Experten zur Asylfrage: Islam löst Ängste aus

Religion wird im aktuellen Migrations- und Flüchtlingsdiskurs immer mehr zu einem Thema, während gleichzeitig die Religiosität der „autochthonen“ Westeuropäer selbst zurückgeht.

Die diesbezüglichen Ängste vor Religion richten sich entweder auf eine Störung des „säkularen Narrativs von Religion“, oder sie greifen auf Sichtweisen des 17. Jahrhunderts zurück - wie etwa Viktor Orban, der erklärt hatte: „Die christliche Kultur muss sich gegen den Islam zur Wehr setzen.“ Die Wiener Theologen Kurt Appel und Regina Polak fassten so am Donnerstag beim zweitägigen Uni-Symposium „Religion und Migration“ eine derzeit herrschende Stimmung zusammen.

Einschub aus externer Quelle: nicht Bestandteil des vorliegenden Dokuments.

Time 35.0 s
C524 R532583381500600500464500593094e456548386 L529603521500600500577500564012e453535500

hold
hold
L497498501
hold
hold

Furcht vor radikalem Islam

Polak zufolge fürchten 66 Prozent der Österreicher, dass mit den Flüchtlingen „ein radikaler Islam“ ins Land kommt. Sie hob hervor, dass bei der Symposiumsplanung niemand geahnt hatte, wie aktuell das Thema werden würde. Prominentester Teilnehmer der hochkarätigen Expertenrunden in Wien ist „Bootsflüchtlings-Kardinal“ Francesco Montenegro, Erzbischof von Agrigento/Lampedusa. Veranstalter ist die Forschungsplattform der Universität Wien „Religion and Transfomation in Contemporary European Society“, unterstützt vom Außenministerium und der Erste-Stiftung.

Der Geowissenschaftler und Wiener Universitäts-Vizerektor Heinz Faßmann sagte, dass gelungene Integration in gewissem Ausmaß auch „Heraustreten der Immigranten aus geschlossenen Communities“ bedeuten müsse: „Wenn sie nicht verlassen werden, entstehen Parallelgesellschaften, was als Negativeffekt gesehen wird.“

Konfliktpotenzial

Im Blick auf die jüngsten ausjudizierten Konflikte auf deutscher oder europäischer Ebene - Streitthemen sind hier das Kopftuch bei Lehrerinnen, der Schwimmunterricht sowie das Tragen religiöser Symbole - konstatierte Faßmann zwei Trends: Einerseits hin zu einer „Prolongierung von Unklarheit“, andererseits auch zu einer Überforderung von Kindern, die zwischen religiösen Ansprüchen der Eltern und Bildungsvorgaben hin- und hergerissen seien.

Wenn es nicht gelänge, dass Gläubige und Nichtgläubige zueinander finden und dass eine „tolerante Form der Religion“ gelebt wird, sei mit einer Zunahme von Konflikten zur rechnen, prognostizierte der Wissenschaftler.

Chancen und Risiken

Hingegen sieht der Göttinger Soziologe Alexander-Kenneth Nagel in den aktuellen Rechtskonflikten nicht nur ein Problem, sondern auch Teil der Lösung. Die Themen seien neu, und sie führten zu einem längst notwendigen „rechtsdogmatischen Umdenkprozess“. Wichtig sei die stärkere Einbeziehung des „religiösen Führungspersonals“ in den Integrationsprozess, so Nagel. Es gelte, sie stärker ans „Vernunftpotenzial der Gesellschaft“ heranzuführen.

Der Luzerner Religionswissenschaftler Martin Baumann wies auf die Ambivalenz der Integrationspotenziale der Religionsgemeinschaften von Immigranten hin. Einerseits stellten etwa Moscheen oder orthodoxe Kirchen eine Vielzahl Dienstleistungen bereit, um mögliche Fertigkeiten zu erlernen. Andererseits seien neben diesem positiven Sozialkapital zugleich auch negative Sozialkapitalformen zu sehen - wie das Beibehalten von Hierarchien, das Begrenzen der Möglichkeiten für Frauen und Jugendliche, das Konservieren von alten Macht- und Moralvorstellungen sowie der Verpflichtungscharakter.